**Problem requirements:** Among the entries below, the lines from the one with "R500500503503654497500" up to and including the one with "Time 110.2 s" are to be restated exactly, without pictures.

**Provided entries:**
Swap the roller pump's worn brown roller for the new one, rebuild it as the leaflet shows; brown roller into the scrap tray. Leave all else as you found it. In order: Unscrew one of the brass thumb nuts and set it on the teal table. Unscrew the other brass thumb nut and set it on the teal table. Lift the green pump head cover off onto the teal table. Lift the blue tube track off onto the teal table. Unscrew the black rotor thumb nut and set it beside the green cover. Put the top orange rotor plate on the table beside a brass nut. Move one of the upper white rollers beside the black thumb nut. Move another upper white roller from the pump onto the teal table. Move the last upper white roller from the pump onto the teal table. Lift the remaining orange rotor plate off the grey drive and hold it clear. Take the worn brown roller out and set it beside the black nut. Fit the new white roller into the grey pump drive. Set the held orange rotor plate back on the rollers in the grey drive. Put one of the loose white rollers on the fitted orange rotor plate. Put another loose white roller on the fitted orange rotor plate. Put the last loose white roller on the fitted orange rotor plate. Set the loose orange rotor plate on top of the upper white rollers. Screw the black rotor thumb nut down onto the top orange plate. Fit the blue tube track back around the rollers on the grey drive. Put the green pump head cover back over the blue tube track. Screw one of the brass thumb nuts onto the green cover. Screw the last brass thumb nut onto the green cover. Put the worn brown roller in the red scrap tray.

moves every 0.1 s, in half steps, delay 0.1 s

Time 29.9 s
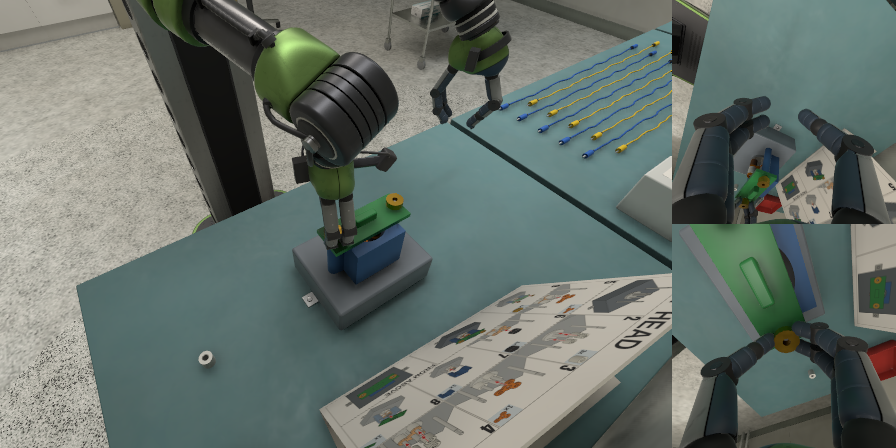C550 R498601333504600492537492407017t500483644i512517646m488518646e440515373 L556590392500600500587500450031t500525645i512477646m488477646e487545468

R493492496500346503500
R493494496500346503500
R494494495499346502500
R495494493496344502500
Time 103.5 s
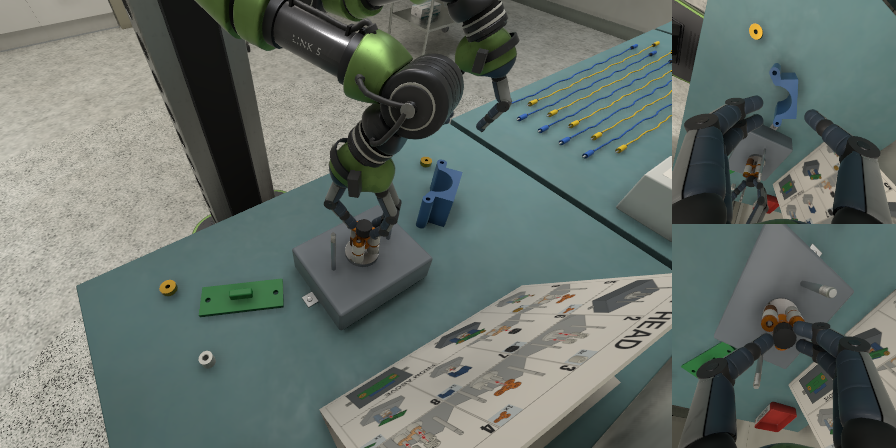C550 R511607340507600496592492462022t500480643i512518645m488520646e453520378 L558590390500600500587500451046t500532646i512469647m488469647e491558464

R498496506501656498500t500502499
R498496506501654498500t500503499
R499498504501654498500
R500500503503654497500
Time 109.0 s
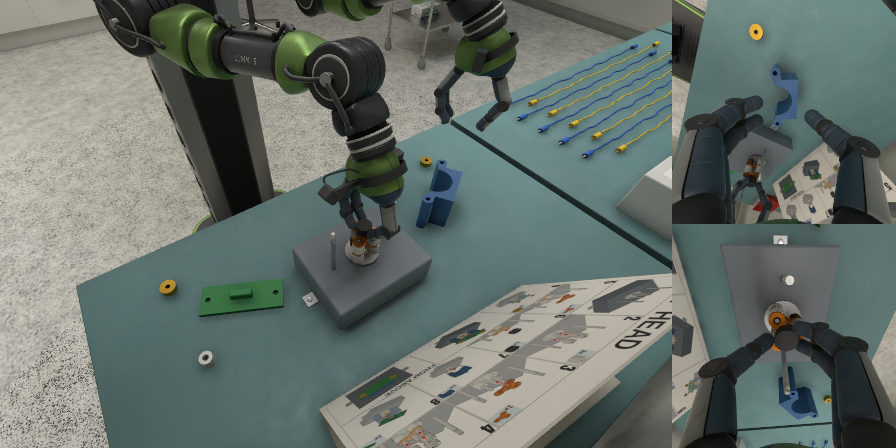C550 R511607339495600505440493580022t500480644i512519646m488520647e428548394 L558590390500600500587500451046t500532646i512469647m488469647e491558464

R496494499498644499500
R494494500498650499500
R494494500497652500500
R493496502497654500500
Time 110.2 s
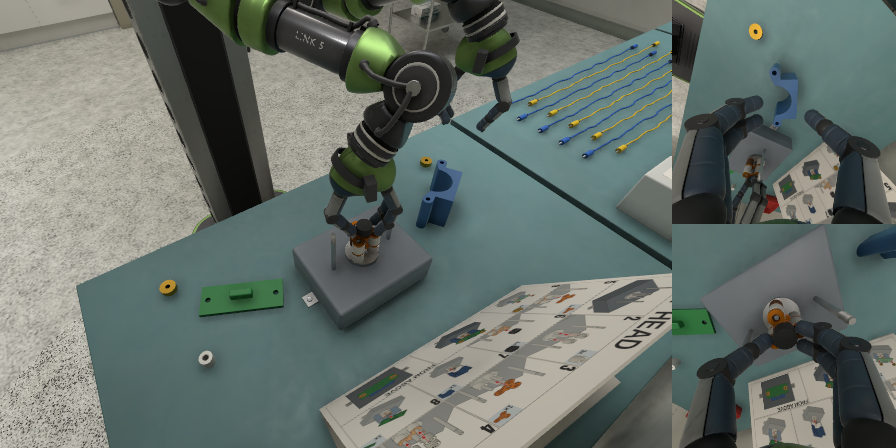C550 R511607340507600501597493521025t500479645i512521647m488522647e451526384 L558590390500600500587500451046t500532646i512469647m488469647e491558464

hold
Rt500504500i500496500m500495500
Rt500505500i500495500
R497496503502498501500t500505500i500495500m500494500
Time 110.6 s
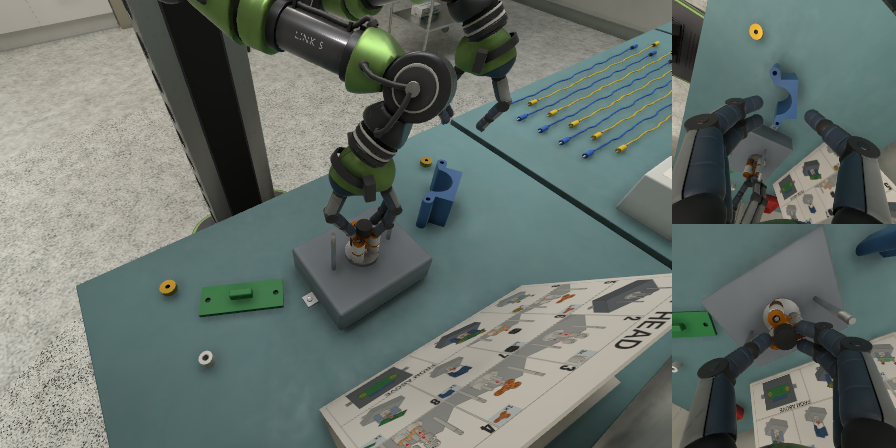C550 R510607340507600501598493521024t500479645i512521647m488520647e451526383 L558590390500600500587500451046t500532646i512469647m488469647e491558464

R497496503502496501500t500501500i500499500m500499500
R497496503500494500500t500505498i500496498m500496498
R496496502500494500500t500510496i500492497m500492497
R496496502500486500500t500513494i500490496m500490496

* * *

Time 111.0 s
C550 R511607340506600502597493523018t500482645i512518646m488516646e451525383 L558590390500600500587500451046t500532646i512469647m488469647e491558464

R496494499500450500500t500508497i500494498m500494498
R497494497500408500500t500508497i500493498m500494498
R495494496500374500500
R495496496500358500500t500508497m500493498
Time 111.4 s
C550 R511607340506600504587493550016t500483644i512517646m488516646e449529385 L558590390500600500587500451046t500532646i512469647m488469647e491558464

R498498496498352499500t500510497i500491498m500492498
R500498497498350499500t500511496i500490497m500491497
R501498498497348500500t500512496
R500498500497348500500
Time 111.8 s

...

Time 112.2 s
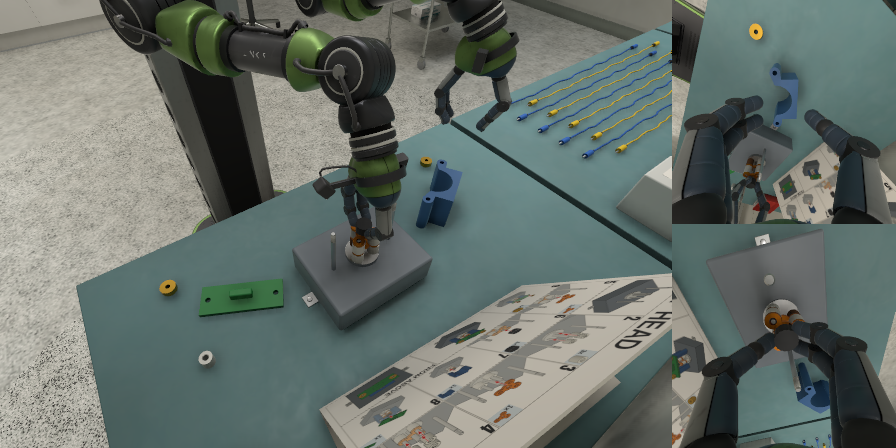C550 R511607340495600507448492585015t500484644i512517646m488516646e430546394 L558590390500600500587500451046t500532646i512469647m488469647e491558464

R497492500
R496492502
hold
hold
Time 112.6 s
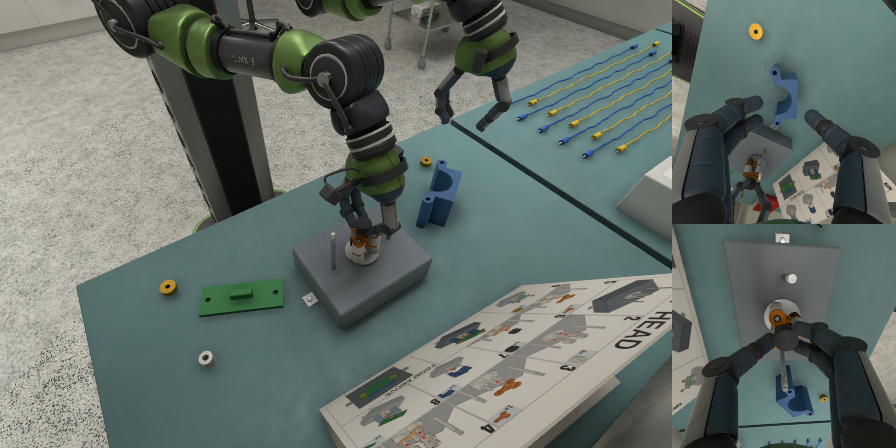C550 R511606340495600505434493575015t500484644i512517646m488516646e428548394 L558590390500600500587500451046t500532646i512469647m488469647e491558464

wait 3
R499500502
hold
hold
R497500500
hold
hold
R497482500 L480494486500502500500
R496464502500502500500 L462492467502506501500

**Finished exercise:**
R500500503503654497500
Time 109.0 s
C550 R511607339495600505440493580022t500480644i512519646m488520647e428548394 L558590390500600500587500451046t500532646i512469647m488469647e491558464

R496494499498644499500
R494494500498650499500
R494494500497652500500
R493496502497654500500
Time 110.2 s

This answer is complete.